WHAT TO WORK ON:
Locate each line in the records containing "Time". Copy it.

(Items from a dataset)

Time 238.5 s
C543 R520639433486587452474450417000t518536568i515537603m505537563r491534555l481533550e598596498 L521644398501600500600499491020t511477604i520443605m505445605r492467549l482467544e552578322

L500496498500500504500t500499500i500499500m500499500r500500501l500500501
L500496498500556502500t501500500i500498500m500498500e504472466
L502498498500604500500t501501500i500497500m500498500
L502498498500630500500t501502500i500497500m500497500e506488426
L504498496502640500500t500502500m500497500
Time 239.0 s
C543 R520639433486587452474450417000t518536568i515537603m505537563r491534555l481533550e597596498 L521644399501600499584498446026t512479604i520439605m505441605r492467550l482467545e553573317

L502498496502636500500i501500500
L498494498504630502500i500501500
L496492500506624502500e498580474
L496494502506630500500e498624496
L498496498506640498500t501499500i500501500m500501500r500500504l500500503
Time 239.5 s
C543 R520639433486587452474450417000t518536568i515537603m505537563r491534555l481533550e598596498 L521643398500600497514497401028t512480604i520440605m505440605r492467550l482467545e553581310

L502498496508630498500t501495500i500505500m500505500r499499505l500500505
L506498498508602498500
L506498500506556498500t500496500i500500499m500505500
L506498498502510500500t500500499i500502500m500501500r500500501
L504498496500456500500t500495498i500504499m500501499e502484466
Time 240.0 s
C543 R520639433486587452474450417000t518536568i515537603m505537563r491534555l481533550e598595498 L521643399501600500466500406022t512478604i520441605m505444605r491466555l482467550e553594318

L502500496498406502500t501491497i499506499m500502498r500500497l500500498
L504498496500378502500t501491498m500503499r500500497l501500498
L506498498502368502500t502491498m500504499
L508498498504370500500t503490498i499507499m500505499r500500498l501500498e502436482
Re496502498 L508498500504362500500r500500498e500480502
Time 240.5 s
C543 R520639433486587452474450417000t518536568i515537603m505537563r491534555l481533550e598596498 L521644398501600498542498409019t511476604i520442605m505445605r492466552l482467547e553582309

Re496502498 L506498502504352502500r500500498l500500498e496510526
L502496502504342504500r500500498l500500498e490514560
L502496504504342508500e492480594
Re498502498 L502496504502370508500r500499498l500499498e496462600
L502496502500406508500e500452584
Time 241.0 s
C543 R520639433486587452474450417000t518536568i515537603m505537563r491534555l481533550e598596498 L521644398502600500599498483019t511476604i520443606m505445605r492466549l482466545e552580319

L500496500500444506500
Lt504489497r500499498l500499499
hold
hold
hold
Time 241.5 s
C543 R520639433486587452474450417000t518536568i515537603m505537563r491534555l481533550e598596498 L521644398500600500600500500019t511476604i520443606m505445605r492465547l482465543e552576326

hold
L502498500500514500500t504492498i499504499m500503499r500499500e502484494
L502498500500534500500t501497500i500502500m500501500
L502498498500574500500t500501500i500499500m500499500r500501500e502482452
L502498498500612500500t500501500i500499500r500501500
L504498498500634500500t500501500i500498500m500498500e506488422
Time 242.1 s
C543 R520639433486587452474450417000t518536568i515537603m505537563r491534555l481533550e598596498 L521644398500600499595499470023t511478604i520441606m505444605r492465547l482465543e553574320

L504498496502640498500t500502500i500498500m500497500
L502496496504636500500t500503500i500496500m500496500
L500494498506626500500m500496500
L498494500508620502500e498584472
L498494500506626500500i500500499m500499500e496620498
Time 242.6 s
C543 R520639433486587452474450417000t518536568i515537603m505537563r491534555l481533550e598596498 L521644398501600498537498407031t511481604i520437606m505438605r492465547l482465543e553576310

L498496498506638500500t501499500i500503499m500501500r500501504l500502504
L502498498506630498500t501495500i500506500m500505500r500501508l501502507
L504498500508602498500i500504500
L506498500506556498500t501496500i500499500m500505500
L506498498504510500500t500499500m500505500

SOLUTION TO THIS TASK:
Time 238.5 s
Time 239.0 s
Time 239.5 s
Time 240.0 s
Time 240.5 s
Time 241.0 s
Time 241.5 s
Time 242.1 s
Time 242.6 s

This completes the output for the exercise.